If you have a PCL injury, in the short term you may have to limit your physical activity until the swelling goes down, your knee and leg movement is normal, and the pain is gone.
The more extensive your PCL injury, the more likely it is that your knee will feel unstable. It may give out during physical activities, such as running, slowing down, or walking up or down stairs.
If your injury causes episodes of knee instability, the cartilage in your knee can become torn and you may develop arthritis in the joint.
What treatment is best depends on the extent of your injury and whether it just happened (acute) or you've had it for a while (chronic). For an isolated PCL tear, with no damage to other parts of the knee joint or shinbone, you probably won't need surgery. Many people with a minor PCL injury can return to their previous level of activity after completing a rehabilitation program, which may take from one to four months.
If you have a bad PCL tear combined with other torn ligaments, cartilage damage or a broken bone, you may need surgery to reconstruct the joint. Surgery may also help if your knee remains unstable after a rehabilitation program. If your doctor recommends surgery, it's best to have it within two to three weeks of your injury. After surgery you'll go through a rehabilitation program. Full recovery may take several months.
To treat the acute injury :
- Apply ice packs to your knee for 20 to 30 minutes every three to four hours for two to three days or until the pain goes away
- Elevate your knee by placing a pillow underneath it
- Take pain relievers such as ibuprofen (Advil, Motrin, others) as needed
- Wrap an elastic bandage around your knee
- Use a splint or walk with crutches if needed
Knee brace or other devices
You may need to avoid putting weight on your injured knee for several weeks. You may wear a knee brace to protect the knee during activity and keep it stable. Using crutches also can decrease strain on your knee.
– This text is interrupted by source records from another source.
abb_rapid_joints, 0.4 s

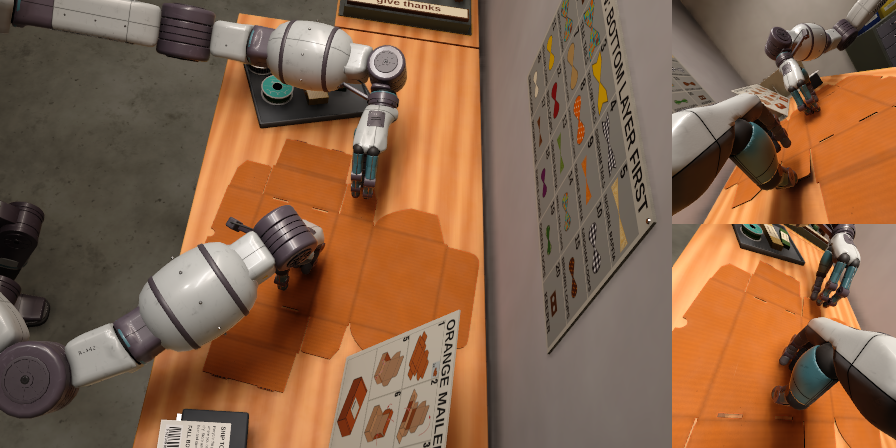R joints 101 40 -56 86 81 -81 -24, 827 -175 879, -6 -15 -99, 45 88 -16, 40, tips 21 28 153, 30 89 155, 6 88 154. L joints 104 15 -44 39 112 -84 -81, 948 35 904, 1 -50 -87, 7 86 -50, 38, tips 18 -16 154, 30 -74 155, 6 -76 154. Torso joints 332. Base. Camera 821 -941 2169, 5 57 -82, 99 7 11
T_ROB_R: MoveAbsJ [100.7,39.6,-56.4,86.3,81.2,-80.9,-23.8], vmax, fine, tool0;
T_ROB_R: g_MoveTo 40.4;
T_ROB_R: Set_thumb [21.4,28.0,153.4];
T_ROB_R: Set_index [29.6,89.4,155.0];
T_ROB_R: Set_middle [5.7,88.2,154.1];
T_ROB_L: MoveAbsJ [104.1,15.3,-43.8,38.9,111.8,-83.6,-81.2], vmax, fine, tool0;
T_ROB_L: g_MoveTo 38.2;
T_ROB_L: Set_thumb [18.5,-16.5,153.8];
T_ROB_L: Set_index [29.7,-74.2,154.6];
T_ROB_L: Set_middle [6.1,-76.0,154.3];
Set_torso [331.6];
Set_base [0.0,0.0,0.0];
After the swelling in your knee goes down, you'll begin a program of exercises to strengthen your front thigh muscles (quadriceps) and restore your knee's normal range of motion. These exercises may include straight leg raises and isometrics. Gradually you'll add more weight-bearing exercises, such as squats and leg presses, and you'll progress with isolated quadriceps strengthening.
PCL reconstruction surgery uses arthroscopic techniques to rebuild the ligament. The surgeon inserts a narrow, flexible instrument (arthroscope) with a light and a small camera at the tip into one or two small incisions. This allows the surgeon to see the inside of the knee joint and make the repairs. The surgeon rebuilds the ligament by using a piece (graft) of tendon, usually from a cadaver, or from a tendon in your leg. If some of the shinbone has been pulled off with the torn ligament, the surgeon places screws in the joint.
Unfortunately, most PCL injuries happen during accidents that usually aren't preventable. But these suggestions may help you avoid an injury :
- Do strengthening exercises for your upper leg muscles (quadriceps and hamstrings), which protect your knee.
- Maintain a good leg-stretching routine.
- Use proper techniques when playing sports or exercising.